TRANSSEXUALS IN GERMANY

“There are between 30,000 and 50,000 transsexuals in the Federal Republic of Germany, but the true figure is not known and could be much higher,” reported the German newspaper Bremer Nachrichten recently. Transsexuals, those who identify with and wish to become members of the opposite sex, frequently opt for surgery to bring them closer to their goal. The waiting period for such surgery at one German hospital is over a year. Bremer Nachrichten also notes that a “substantial” number of these transsexuals are women who wish to become men. While women face more obvious (and insurmountable) obstacles in surgery, the men also face problems. Their beards often continue to grow in spite of surgery and hormone treatments, calling for years of painful hair removal procedures.

ROAMERS’ RIGHTS

The ancient footpaths that lure people to roam over the rolling fields, stone walls, and moors of the English countryside are the focus of an escalating battle between walkers and landowners.
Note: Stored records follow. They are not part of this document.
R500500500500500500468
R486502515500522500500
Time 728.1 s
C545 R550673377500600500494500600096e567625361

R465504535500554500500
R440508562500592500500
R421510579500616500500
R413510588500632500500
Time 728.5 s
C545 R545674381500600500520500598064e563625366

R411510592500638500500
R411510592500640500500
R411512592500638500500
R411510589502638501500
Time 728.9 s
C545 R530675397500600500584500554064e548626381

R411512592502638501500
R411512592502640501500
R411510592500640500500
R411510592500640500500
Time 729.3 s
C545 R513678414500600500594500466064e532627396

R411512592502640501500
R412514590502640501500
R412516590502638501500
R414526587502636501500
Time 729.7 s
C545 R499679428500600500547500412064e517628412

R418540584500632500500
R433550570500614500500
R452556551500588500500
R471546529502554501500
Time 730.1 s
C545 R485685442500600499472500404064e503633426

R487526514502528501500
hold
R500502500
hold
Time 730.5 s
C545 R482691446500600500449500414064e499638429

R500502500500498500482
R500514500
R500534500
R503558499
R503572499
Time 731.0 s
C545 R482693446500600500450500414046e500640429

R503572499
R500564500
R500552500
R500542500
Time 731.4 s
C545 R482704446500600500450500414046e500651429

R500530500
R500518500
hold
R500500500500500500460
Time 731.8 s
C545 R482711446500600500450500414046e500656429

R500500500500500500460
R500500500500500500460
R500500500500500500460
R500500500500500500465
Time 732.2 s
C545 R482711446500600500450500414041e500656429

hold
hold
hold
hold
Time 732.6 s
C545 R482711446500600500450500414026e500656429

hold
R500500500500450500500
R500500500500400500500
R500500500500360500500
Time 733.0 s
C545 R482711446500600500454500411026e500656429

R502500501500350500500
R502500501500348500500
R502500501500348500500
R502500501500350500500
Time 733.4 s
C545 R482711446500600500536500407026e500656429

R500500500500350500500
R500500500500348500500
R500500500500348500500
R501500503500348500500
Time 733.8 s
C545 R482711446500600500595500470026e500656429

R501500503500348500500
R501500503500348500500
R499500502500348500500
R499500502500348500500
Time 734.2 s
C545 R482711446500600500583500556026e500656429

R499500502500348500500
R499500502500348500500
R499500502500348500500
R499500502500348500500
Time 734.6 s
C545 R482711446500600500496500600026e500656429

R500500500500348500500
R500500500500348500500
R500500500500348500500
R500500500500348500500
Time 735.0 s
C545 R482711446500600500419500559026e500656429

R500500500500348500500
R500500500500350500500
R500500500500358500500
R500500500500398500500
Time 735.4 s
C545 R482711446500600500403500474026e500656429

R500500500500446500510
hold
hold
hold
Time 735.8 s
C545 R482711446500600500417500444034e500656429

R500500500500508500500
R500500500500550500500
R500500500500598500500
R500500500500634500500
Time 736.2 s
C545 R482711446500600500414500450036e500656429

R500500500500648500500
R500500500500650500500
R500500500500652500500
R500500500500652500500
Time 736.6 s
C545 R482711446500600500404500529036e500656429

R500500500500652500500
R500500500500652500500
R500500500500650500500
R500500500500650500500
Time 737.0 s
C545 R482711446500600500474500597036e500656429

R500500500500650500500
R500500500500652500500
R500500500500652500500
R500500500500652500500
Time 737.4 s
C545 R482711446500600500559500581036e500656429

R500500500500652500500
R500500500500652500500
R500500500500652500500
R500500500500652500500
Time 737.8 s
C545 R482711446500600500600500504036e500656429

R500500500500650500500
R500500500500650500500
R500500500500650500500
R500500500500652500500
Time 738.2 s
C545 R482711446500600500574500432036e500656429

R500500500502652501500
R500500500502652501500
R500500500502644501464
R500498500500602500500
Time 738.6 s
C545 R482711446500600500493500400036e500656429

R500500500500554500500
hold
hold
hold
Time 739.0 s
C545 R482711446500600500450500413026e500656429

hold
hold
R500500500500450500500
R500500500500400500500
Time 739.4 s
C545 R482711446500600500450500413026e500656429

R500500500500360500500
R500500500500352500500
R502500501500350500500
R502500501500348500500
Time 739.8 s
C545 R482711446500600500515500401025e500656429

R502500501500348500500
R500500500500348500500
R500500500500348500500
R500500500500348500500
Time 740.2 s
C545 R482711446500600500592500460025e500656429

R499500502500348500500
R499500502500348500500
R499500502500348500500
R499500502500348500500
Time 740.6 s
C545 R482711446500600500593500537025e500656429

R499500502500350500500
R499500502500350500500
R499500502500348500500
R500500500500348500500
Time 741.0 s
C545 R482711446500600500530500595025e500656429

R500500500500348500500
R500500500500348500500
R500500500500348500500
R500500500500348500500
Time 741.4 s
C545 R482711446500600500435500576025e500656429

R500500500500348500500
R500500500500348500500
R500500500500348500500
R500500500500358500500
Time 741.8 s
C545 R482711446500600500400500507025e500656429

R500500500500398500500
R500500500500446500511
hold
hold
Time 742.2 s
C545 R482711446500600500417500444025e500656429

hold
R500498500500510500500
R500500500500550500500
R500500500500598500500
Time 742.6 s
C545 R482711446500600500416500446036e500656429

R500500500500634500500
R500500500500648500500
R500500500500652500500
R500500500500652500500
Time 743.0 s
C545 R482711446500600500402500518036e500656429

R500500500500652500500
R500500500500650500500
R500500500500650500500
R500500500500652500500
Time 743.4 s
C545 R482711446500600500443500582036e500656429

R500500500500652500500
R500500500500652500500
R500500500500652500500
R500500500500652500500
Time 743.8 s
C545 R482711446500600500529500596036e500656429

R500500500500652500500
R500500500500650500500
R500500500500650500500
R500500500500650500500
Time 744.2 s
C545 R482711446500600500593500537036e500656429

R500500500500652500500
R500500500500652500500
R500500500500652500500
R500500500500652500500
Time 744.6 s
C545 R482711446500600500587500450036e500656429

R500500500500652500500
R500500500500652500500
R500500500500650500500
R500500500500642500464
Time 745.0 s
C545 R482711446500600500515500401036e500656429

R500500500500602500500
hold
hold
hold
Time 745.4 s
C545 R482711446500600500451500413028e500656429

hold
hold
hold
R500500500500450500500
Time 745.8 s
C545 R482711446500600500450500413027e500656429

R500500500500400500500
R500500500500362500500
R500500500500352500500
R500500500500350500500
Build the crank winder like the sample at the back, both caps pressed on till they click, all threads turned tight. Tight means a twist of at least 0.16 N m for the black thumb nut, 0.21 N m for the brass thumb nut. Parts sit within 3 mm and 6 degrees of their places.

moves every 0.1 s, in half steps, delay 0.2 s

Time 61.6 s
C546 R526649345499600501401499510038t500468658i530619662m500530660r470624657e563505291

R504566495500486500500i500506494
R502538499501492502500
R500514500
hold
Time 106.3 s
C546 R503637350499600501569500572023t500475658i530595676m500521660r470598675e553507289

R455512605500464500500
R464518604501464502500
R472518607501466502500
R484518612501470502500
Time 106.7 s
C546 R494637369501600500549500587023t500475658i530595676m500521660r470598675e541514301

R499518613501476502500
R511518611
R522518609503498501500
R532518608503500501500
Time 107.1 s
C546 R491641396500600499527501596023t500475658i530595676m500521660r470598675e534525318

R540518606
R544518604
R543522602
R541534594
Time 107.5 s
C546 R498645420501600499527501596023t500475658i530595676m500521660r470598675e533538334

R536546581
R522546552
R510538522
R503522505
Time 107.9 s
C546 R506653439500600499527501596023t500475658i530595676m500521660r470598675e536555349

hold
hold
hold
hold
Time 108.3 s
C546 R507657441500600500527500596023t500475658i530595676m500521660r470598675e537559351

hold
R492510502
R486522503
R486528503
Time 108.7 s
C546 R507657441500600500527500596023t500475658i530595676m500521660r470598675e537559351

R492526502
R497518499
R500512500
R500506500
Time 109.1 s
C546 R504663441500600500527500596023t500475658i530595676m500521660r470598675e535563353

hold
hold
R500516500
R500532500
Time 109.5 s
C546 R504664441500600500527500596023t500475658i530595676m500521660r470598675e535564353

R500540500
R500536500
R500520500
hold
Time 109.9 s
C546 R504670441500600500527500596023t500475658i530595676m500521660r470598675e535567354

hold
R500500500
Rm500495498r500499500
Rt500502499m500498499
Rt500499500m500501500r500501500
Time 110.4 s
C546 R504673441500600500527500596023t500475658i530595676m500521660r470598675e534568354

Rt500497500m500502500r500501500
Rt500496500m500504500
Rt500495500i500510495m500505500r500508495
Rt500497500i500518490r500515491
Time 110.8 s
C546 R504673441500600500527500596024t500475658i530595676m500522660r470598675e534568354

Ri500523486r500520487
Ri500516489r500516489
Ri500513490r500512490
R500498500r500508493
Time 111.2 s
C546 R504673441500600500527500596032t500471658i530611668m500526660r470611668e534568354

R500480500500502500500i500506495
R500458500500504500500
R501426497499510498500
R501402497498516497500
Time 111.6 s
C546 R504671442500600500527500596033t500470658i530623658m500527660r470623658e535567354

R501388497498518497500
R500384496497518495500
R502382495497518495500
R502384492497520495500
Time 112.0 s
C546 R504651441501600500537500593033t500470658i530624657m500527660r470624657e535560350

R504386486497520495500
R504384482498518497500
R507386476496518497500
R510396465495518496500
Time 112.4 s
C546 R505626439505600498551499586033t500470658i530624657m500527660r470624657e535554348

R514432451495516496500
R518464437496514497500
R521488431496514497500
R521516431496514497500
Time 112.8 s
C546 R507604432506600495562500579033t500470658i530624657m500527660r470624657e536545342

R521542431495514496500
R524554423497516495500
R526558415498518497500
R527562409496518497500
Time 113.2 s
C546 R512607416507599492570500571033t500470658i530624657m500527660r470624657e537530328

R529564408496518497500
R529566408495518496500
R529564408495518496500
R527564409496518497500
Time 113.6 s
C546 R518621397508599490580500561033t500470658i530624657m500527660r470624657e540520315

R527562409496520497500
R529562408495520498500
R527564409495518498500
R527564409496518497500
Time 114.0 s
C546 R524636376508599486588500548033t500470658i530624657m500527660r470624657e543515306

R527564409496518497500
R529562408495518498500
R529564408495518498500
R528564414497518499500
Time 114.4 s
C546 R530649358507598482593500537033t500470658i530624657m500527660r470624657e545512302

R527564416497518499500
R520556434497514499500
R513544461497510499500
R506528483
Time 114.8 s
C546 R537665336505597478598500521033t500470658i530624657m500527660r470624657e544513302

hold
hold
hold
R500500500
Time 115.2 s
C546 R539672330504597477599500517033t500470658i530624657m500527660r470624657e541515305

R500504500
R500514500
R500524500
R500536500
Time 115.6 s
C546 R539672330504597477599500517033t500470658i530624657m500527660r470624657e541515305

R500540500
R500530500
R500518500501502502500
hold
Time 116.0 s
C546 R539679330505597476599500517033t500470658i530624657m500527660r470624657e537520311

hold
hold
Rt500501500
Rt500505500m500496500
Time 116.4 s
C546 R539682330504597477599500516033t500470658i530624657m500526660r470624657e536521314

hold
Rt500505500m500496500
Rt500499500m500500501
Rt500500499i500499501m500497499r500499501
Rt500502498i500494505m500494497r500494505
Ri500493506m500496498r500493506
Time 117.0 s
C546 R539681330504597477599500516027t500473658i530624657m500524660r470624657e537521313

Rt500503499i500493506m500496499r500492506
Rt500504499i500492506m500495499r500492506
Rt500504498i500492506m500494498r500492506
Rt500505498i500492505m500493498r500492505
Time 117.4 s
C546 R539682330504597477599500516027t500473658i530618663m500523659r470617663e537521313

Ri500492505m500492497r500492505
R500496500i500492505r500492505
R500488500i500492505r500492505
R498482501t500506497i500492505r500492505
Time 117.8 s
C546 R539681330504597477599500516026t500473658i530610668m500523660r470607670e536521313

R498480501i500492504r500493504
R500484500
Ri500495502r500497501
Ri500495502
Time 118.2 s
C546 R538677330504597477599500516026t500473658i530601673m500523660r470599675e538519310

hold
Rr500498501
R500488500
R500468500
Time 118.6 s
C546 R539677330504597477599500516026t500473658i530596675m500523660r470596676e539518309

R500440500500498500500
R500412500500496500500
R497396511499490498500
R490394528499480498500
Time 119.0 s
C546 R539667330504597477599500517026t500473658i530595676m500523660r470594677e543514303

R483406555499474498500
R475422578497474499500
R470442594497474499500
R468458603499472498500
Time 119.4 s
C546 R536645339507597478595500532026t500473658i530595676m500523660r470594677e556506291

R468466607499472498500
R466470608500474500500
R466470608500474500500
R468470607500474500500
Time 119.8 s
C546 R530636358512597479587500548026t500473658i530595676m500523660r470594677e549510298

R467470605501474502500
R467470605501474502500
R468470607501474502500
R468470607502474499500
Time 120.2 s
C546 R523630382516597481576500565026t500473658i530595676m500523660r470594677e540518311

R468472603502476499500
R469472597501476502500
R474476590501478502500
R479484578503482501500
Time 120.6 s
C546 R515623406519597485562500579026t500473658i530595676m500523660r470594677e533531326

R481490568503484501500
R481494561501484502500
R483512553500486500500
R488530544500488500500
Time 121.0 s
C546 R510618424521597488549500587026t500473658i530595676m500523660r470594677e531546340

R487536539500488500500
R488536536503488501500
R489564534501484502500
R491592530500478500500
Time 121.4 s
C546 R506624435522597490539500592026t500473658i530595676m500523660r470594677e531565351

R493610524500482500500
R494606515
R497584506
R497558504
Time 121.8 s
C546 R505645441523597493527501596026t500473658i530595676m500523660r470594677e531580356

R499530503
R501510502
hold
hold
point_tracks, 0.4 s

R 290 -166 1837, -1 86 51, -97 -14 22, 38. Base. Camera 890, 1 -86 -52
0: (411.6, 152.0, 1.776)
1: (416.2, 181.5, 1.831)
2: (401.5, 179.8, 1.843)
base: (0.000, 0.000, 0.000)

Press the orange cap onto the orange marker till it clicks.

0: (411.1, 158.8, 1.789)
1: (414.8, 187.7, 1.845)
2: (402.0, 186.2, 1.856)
Viewed as a common privilege for centuries, traversing private lands on footpaths became an embattled right in England back in the 1930’s when farmers obstructed the pathways crossing their land. Ramblers grouped and protested en masse, and formal laws were passed to protect their right to roam. But the battle continues. Today, the government estimates that two thirds of England’s 108,000 miles [174,000 km] of footpath are obstructed by such obstacles as barbed wire and crops. The Ramblers’ Association employs ‘footpath secretaries’ to expose such infractions. Farmers, for their part, complain that ramblers invade their privacy, upset livestock, and damage crops.